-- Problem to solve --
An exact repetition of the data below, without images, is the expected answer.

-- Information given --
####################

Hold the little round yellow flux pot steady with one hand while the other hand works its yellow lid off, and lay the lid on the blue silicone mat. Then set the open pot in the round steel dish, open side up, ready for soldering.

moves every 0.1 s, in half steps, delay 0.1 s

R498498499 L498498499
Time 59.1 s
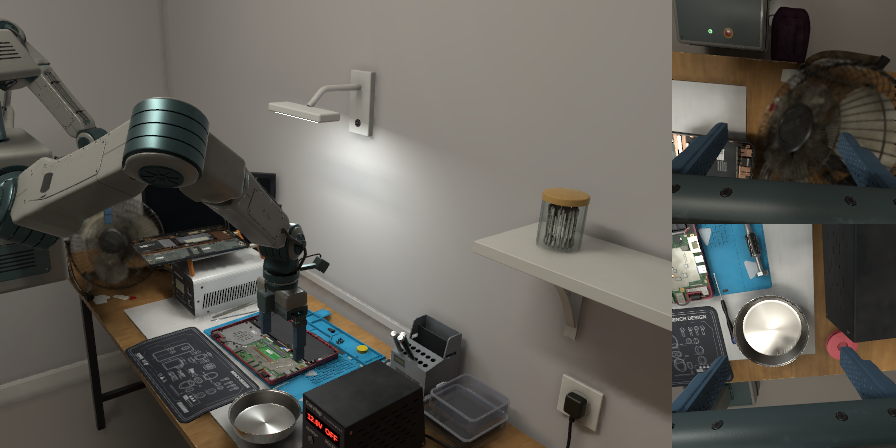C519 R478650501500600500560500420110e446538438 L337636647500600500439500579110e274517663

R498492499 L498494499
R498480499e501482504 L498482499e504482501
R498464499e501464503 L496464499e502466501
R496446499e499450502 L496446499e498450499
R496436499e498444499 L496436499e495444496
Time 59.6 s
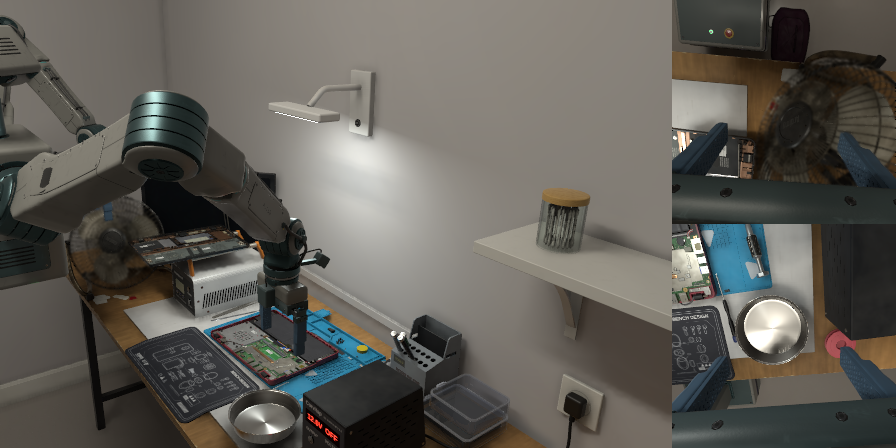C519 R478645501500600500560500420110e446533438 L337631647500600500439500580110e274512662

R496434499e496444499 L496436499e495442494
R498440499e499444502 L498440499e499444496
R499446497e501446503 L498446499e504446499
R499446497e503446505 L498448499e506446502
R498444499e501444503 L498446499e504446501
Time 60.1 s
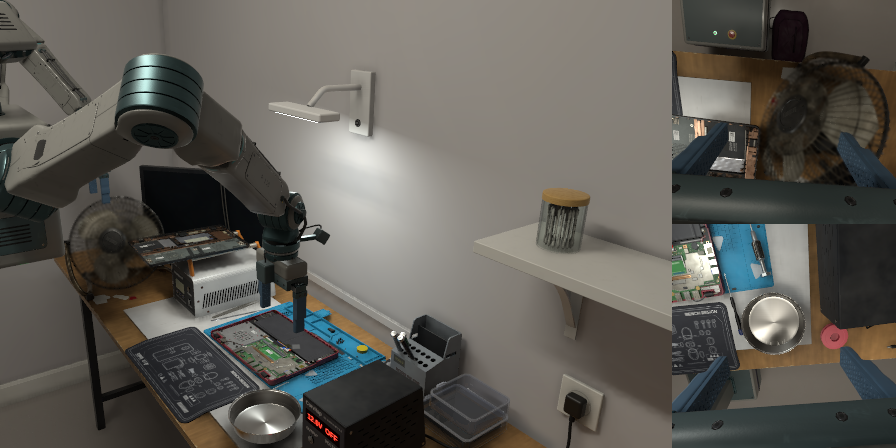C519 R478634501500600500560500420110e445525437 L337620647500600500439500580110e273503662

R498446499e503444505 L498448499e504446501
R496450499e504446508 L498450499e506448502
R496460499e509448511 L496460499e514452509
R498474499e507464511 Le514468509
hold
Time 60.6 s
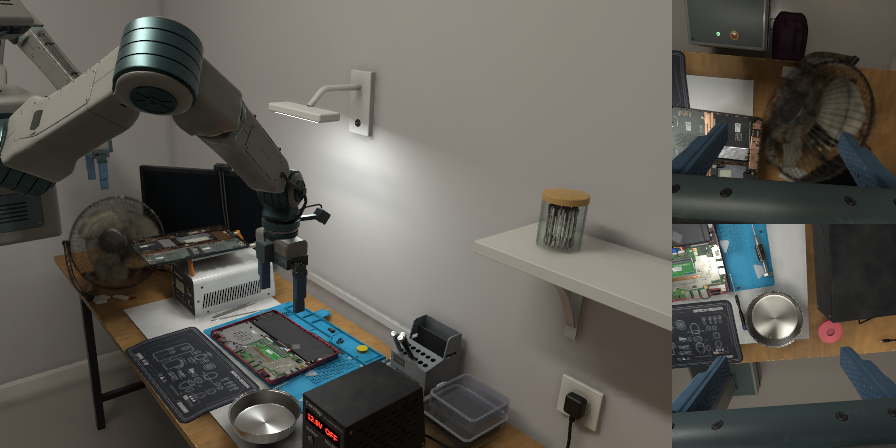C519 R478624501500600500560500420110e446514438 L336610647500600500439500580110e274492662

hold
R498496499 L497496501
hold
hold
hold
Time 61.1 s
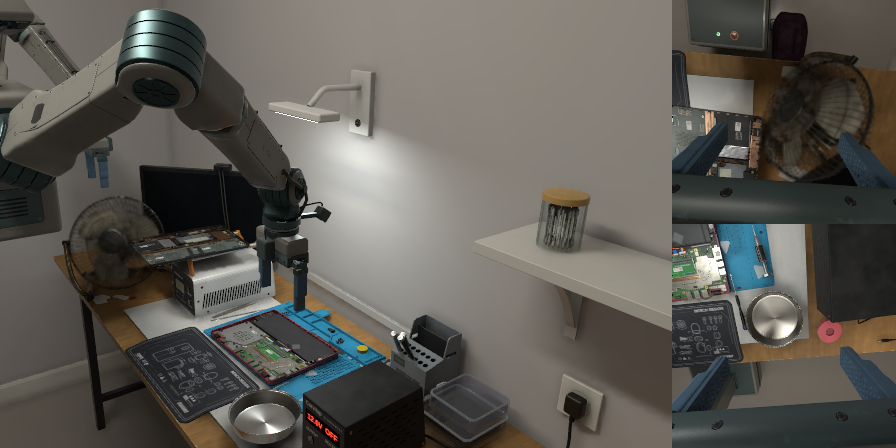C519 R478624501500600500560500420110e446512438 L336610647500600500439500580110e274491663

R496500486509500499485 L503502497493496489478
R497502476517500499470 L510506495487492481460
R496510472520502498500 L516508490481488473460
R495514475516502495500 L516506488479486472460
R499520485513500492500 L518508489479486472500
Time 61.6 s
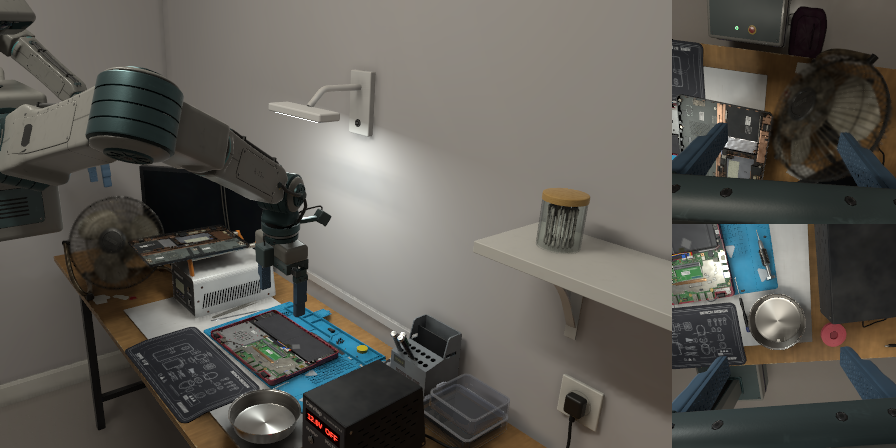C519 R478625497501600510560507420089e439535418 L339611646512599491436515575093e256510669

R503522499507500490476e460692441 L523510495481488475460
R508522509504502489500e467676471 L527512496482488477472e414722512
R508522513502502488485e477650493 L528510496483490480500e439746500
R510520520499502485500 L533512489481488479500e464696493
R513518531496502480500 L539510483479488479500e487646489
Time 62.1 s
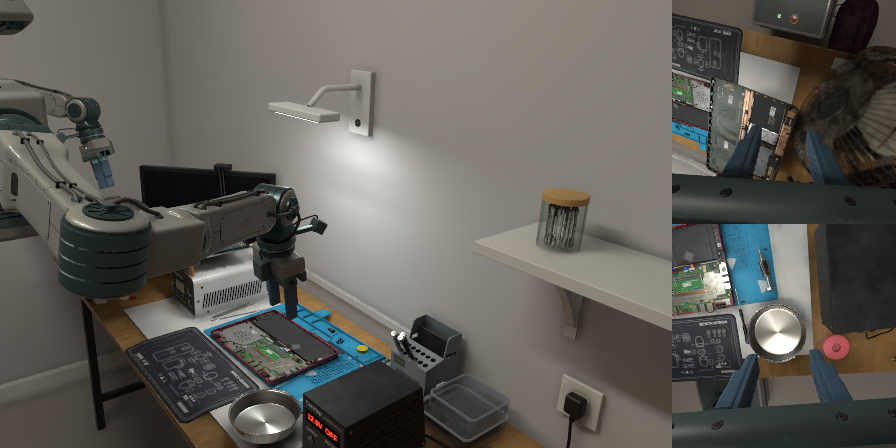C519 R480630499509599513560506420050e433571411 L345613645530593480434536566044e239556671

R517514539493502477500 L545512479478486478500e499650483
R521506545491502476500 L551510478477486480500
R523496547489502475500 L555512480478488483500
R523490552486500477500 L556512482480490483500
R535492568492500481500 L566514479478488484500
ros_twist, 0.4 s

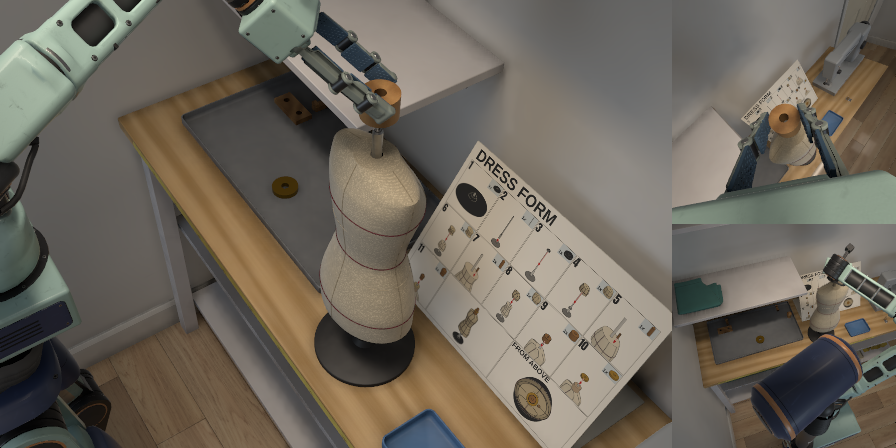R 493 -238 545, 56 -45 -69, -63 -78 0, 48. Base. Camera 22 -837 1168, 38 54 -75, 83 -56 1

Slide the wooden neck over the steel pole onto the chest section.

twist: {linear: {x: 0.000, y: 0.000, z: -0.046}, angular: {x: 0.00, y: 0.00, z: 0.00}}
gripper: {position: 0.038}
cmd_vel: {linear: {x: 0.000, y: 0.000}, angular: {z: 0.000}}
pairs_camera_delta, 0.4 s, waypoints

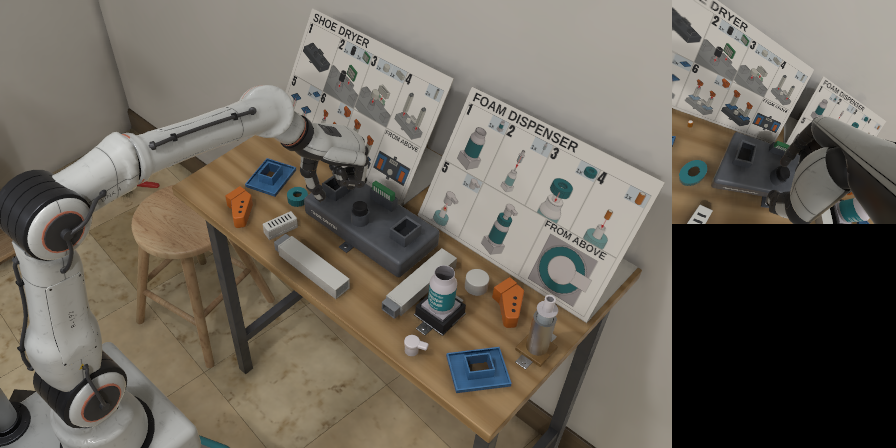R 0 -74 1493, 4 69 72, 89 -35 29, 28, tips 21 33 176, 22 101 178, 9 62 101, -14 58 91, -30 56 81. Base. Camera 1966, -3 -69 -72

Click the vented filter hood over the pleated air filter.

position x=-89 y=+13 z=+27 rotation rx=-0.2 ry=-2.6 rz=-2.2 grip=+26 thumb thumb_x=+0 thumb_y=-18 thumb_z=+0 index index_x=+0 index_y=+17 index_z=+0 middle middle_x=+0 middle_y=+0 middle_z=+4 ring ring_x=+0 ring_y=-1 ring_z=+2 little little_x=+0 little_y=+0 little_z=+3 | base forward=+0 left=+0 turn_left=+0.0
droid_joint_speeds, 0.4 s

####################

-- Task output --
Hold the little round yellow flux pot steady with one hand while the other hand works its yellow lid off, and lay the lid on the blue silicone mat. Then set the open pot in the round steel dish, open side up, ready for soldering.

moves every 0.1 s, in half steps, delay 0.1 s

R498498499 L498498499
Time 59.1 s
C519 R478650501500600500560500420110e446538438 L337636647500600500439500579110e274517663

R498492499 L498494499
R498480499e501482504 L498482499e504482501
R498464499e501464503 L496464499e502466501
R496446499e499450502 L496446499e498450499
R496436499e498444499 L496436499e495444496
Time 59.6 s
C519 R478645501500600500560500420110e446533438 L337631647500600500439500580110e274512662

R496434499e496444499 L496436499e495442494
R498440499e499444502 L498440499e499444496
R499446497e501446503 L498446499e504446499
R499446497e503446505 L498448499e506446502
R498444499e501444503 L498446499e504446501
Time 60.1 s
C519 R478634501500600500560500420110e445525437 L337620647500600500439500580110e273503662

R498446499e503444505 L498448499e504446501
R496450499e504446508 L498450499e506448502
R496460499e509448511 L496460499e514452509
R498474499e507464511 Le514468509
hold
Time 60.6 s
C519 R478624501500600500560500420110e446514438 L336610647500600500439500580110e274492662

hold
R498496499 L497496501
hold
hold
hold
Time 61.1 s
C519 R478624501500600500560500420110e446512438 L336610647500600500439500580110e274491663

R496500486509500499485 L503502497493496489478
R497502476517500499470 L510506495487492481460
R496510472520502498500 L516508490481488473460
R495514475516502495500 L516506488479486472460
R499520485513500492500 L518508489479486472500
Time 61.6 s
C519 R478625497501600510560507420089e439535418 L339611646512599491436515575093e256510669

R503522499507500490476e460692441 L523510495481488475460
R508522509504502489500e467676471 L527512496482488477472e414722512
R508522513502502488485e477650493 L528510496483490480500e439746500
R510520520499502485500 L533512489481488479500e464696493
R513518531496502480500 L539510483479488479500e487646489
Time 62.1 s
C519 R480630499509599513560506420050e433571411 L345613645530593480434536566044e239556671

R517514539493502477500 L545512479478486478500e499650483
R521506545491502476500 L551510478477486480500
R523496547489502475500 L555512480478488483500
R523490552486500477500 L556512482480490483500
R535492568492500481500 L566514479478488484500
ros_twist, 0.4 s

R 493 -238 545, 56 -45 -69, -63 -78 0, 48. Base. Camera 22 -837 1168, 38 54 -75, 83 -56 1

Slide the wooden neck over the steel pole onto the chest section.

twist: {linear: {x: 0.000, y: 0.000, z: -0.046}, angular: {x: 0.00, y: 0.00, z: 0.00}}
gripper: {position: 0.038}
cmd_vel: {linear: {x: 0.000, y: 0.000}, angular: {z: 0.000}}
pairs_camera_delta, 0.4 s, waypoints

R 0 -74 1493, 4 69 72, 89 -35 29, 28, tips 21 33 176, 22 101 178, 9 62 101, -14 58 91, -30 56 81. Base. Camera 1966, -3 -69 -72

Click the vented filter hood over the pleated air filter.

position x=-89 y=+13 z=+27 rotation rx=-0.2 ry=-2.6 rz=-2.2 grip=+26 thumb thumb_x=+0 thumb_y=-18 thumb_z=+0 index index_x=+0 index_y=+17 index_z=+0 middle middle_x=+0 middle_y=+0 middle_z=+4 ring ring_x=+0 ring_y=-1 ring_z=+2 little little_x=+0 little_y=+0 little_z=+3 | base forward=+0 left=+0 turn_left=+0.0
droid_joint_speeds, 0.4 s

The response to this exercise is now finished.